Google App Engine

Modeling Entity Relationships

Rafe Kaplan, Software Engineer
June 2008

This is one of a series of in-depth articles discussing App Engine's datastore. To see the other articles in the series, see Related links.

Sure, the Getting Started Guide tells you what you need to know in order to fill properties for a simple App Engine model, but it's going to take more than that if you want to be able to represent real world concepts in the datastore. Whether you are new to web application development, or are used to working with SQL databases, this article is for those people who are ready to take a step into the next dimension of App Engine data representation.

Why would I need entity relationships?

Imagine you are building a snazzy new web application that includes an address book where users can store their contacts. For each contact the user stores, you want to capture the contact's name, birthday (which they mustn't forget!), address, telephone number, and company they work for.

When the user wants to add an address, they enter the information in to a form and the form saves the information in a model that looks something like this:

class Contact(db.Model):

    # Basic info.
    name = db.StringProperty()
    birth_day = db.DateProperty()

    # Address info.
    address = db.PostalAddressProperty()

    # Phone info.
    phone_number = db.PhoneNumberProperty()

    # Company info.
    company_title = db.StringProperty()
    company_name = db.StringProperty()
    company_description = db.StringProperty()
    company_address = db.PostalAddressProperty()

That's great, your users immediately begin to use their address book and soon the datastore starts to fill up. Not long after the deployment of your new application you hear from someone that they are not happy that there is only one phone number. What if they want to store someone's work telephone number in addition to their home number? No problem you think, you can just add a work phone number to your structure. You change your data structure to look more like this:

  # Phone info.
  phone_number = db.PhoneNumberProperty()
  work_phone_number = db.PhoneNumberProperty()
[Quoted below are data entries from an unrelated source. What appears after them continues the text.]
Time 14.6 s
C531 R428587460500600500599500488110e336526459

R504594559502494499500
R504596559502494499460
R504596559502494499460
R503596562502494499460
Update the form with the new field and you are back in business. Soon after redeploying your application, you get a number of new complaints. When they see the new phone number field, people start asking for even more fields. Some people want a fax number field, others want a mobile field. Some people even want more than one mobile field (boy modern life sure is hectic)! You could add another field for fax, and another for mobile, maybe two. What about if people have three mobile phones? What if they have ten? What if someone invents a phone for a place you've never thought of?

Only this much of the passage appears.